Author José Joaquín Villamil is founder of Estudios Técnicos analyst firm. (Credit: © Mauricio Pascual)

We knew that the recently completed study on Puerto Rico’s maritime cargo would be controversial because cabotage issues, part of the study, have been discussed for decades and have become an emotional and politically charged subject.

Our study evaluated Jones Act economic costs and benefits using reliable industry sources, including PIERS and MARAD (The U.S. Maritime Administration). Close to a year was devoted to the project and a great deal of time to understanding the global shipping industry, essential in analyzing Jones Act implications and in proposing alternatives.

Costs
Opinions on Jones Act costs have focused on southbound traffic, excluding northbound traffic, with rates significantly lower than southbound and international rates. Northbound ships use only 20 percent of their capacity and leave mostly empty, but on time and directly to their destination.

Comparing a weighted average of south (80 percent) and northbound (20 percent) rates with international rates, US/Puerto Rico rates are lower (Drewry’s Global Freight Rate Index).

Anyone with a minimal understanding of the maritime cargo industry would know that ships are not readily available, and certainly not on an agreed upon schedule, to come here and pick up “several hundred containers” and continue on their way.

The Jones Act applies to only two cost factors of Terminal-to-Terminal total costs: labor in the ships (11 percent) and depreciation (5 percent). Stevedoring, fuels (25 percent), and other costs are not Jones Act related. Obviously this makes a huge difference when estimating impacts since the other 84 percent of costs, impact all ships, whether Jones Law or not.

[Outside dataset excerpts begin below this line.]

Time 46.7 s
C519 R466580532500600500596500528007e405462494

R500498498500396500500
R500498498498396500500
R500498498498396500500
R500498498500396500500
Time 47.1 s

MARAD has indicated that should international lines enter the coastwise business they would be subject to federal laws and regulations that would eliminate most of the differential existing between Jones Act wages and international wages.

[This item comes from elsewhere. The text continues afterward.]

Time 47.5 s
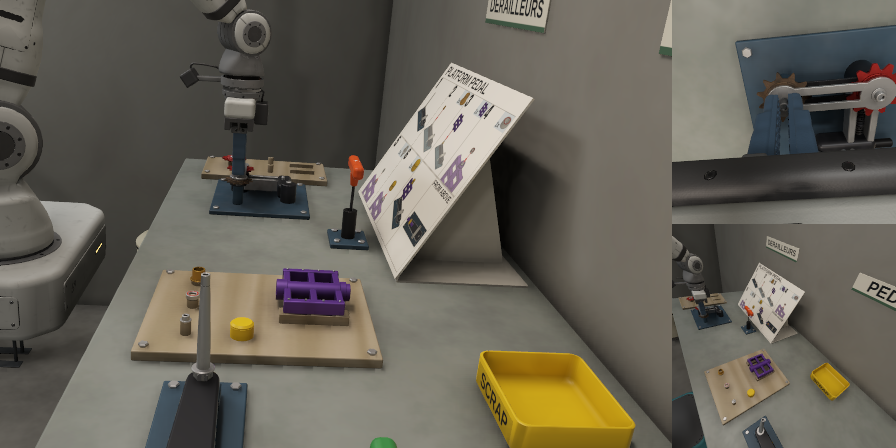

We estimated that the total cost of the Jones Act comes to a bit less than $50 million. To blame the Jones Act for the transshipment fiasco is at best disingenuous.

Benefits
Approximately 26 percent of the trailer cargo coming to the Island is in 53-foot trailers. Each 53-footer has 40 percent more capacity (cubic feet) than a 40-foot trailer. For local importers this is important because inland handling costs of a 53-footer are very similar to a 40-footer. International shippers do not handle 53-foot trailers and their ships are not designed to handle this size. The benefits are major and are in excess of $100 million when estimated against the cost of using 40-footers to handle the same amount of cargo.

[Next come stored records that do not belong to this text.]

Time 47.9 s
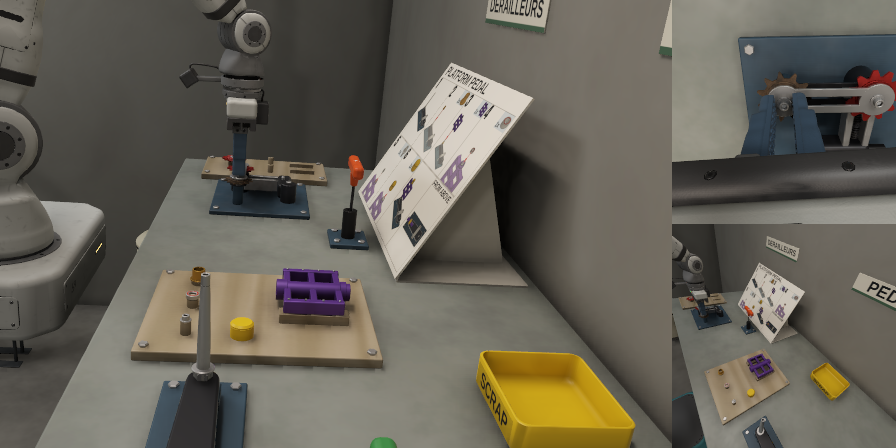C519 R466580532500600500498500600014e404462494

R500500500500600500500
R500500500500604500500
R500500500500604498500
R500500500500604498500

Another positive of the Jones Act is what the GAO report and our study identify as “dedicated service”, that assures local shippers that their cargo will arrive or leave at an agreed upon specific time and hour, which happens 98 percent of the time.

The benefits from the dedicated service cannot be dismissed unless one assumes that timeliness, certainty, and stability in rates, have no value for local business.

One may like or dislike the Jones Act for many reasons. The study concludes that from a cost/benefit perspective the scale is tipped toward the benefits, not all mentioned in this brief note.